The comparison is very simple.
Informative, but still nothing touching my major point. I was wrong to suggest that Nikon hasn't been consistent with specifications on its SLRs, like the AF point counts which have been remarkably stable regardless of the year or price (you'd think they could make it better as time goes on...but Canon has to catch up first, right?). On the Canon side my point is that AF module "downgrading" is only relative to other cameras in the contemporary lineup. By the time a 5D Mark III comes out, the 7D will be a year old. The 5D Mark II's autofocus sensor is similar enough to the original 5D's, and it's simply time for a change. The 5D line is apart from the "prosumer" or advanced amateur etc. lines, and it's separate from the 1D / 1Ds / 1.3x crop lines as well.
It certainly can use autofocus at least as good as the 7D, but in truth it needs to be considerably better than that. The 5D Mark III (or whatever occupies the line) really needs continuous autofocus in movie mode, for example, given the camera's use for filmmaking, which try as they might Canon can't sway users to the more expensive 1.3x crop cameras for. Unless Canon is hoping to aim people towards a new line entirely, or a different kind of product (like camcorders), they will simply lose a lot of friends if the AF system stays stagnant.

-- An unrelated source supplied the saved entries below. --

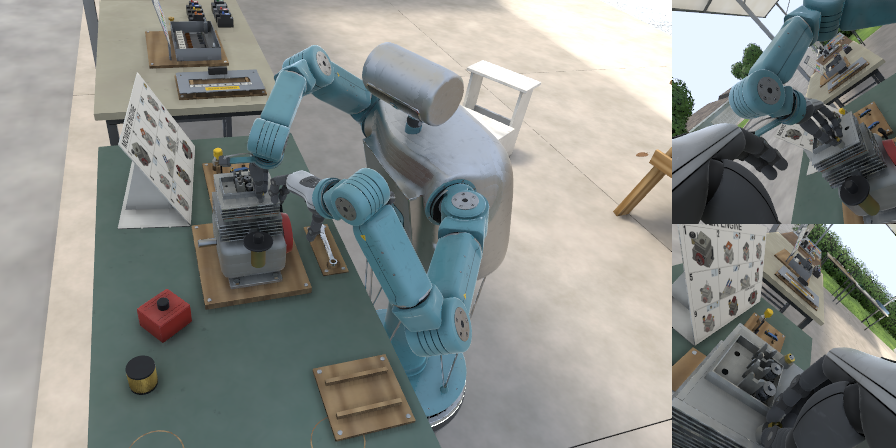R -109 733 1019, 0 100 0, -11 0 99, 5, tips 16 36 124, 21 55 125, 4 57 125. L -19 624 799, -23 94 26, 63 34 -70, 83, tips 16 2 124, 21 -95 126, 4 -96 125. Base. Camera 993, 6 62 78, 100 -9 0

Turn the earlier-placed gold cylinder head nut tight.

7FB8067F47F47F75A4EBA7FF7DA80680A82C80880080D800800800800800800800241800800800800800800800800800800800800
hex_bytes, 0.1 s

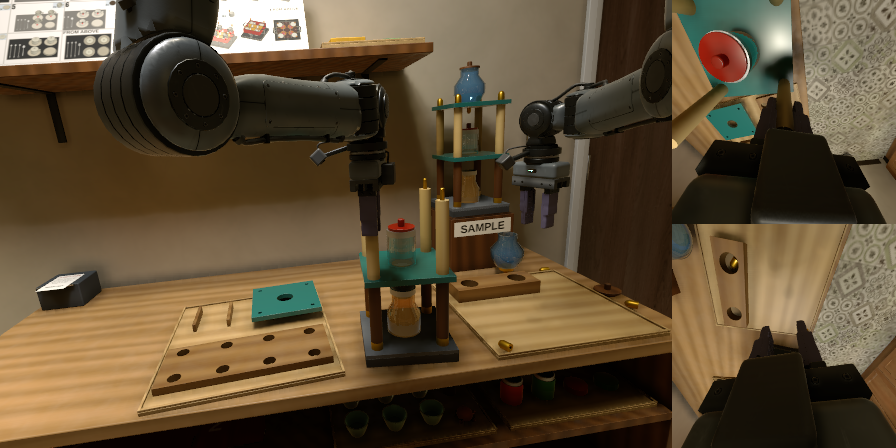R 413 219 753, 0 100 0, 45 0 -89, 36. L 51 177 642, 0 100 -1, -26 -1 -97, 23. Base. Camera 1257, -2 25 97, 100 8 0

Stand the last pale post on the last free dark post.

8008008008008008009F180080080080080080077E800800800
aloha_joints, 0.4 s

For what it's worth, the 7D's 19 cross-type sensors ought to beat (at least for photographs) the more impressive-sounding 51 point AF sensor-equipped cameras, when those like the D700 and D300S have 15 cross type. By the "Nikon only builds two tiers" theory, the D7000 is placed at the very top of the low end, with just 9 cross-type sensors, 39 overall. Not a bad argument given its price.
On the lower-tier cameras Nikon hasn't been shy about holding down costs - and cutting features: The Multi-CAM1000 AF sensor in the D3100, released almost at the same time as the D7000, has just 11 points, none of them cross-type. Even my poor old T1i has a cross-type sensor.